BRUSSELS (AP) — The Biden administration announced Friday that it will move to freeze the assets of President Vladimir Putin and Foreign Minister Sergey Lavrov, following the European Union and Britain in directly sanctioning top Russian leadership.
The Treasury Department announced the sanctions shortly after the EU said it had also approved an asset freeze against Putin and Lavrov as part of a broader package of sanctions against Russia for the invasion of Ukraine. British Prime Minister Boris Johnson also told NATO leaders during a call Friday that Britain would move to impose sanctions against Putin and Lavrov.
It wasn’t immediately clear how impactful an asset freeze would be on Putin or Lavrov, but the direct action targeting the Russian president was meant to be seen as a warning to Putin that he could emerge as an international pariah if he doesn’t end the invasion of Ukraine.
The EU’s unanimous decision, part of a broader sanctions package, indicated that Western powers are moving toward unprecedented measures to try to force Putin to stop the brutal invasion of Russia’s neighbor and from unleashing a major war in Europe. British Prime Minister Boris Johnson also told NATO leaders during a call Friday that Britain would move to impose sanctions against Putin and Lavrov.

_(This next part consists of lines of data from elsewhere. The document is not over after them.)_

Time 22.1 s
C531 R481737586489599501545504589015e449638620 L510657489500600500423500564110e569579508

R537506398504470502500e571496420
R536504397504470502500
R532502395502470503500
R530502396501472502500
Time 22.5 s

Austrian Foreign Minister Alexander Schallenberg said the move would be “a unique step in history toward a nuclear power, a country that has a permanent seat on the Security Council, but also shows … how united we are.” It was unclear what the practical impact on the two men would be and how important their assets in the EU were.

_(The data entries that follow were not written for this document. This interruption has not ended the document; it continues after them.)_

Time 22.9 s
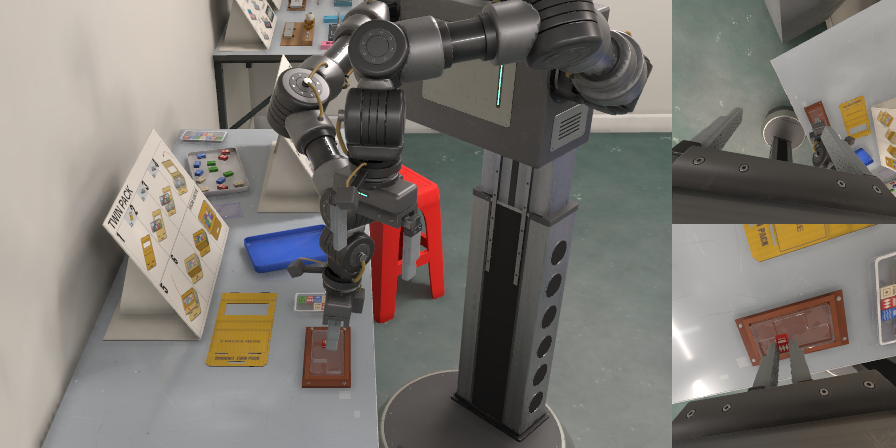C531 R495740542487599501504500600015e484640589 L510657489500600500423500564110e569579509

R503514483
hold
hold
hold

“I can assure you that if you got major assets and all of a sudden you can’t get hold of them, it will cost you,” said EU foreign affairs chief Josep Borrell. He did not provide details.

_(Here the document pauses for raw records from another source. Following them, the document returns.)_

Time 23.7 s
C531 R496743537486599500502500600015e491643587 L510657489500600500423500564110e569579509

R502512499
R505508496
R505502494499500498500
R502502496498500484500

An equally big move would be to ban Putin and Lavrov from EU travel. But overnight, EU leaders made it clear that would be off the table for now, if only since it might complicate diplomatic moves once all sides get around the negotiating table.
EU ministers have said that even further sanctions were still possible, including booting Russia out of SWIFT, the dominant system for global financial transactions.
“The debate about SWIFT is not off the table, it will continue,” Luxembourg Foreign Minister Jean Asselborn said.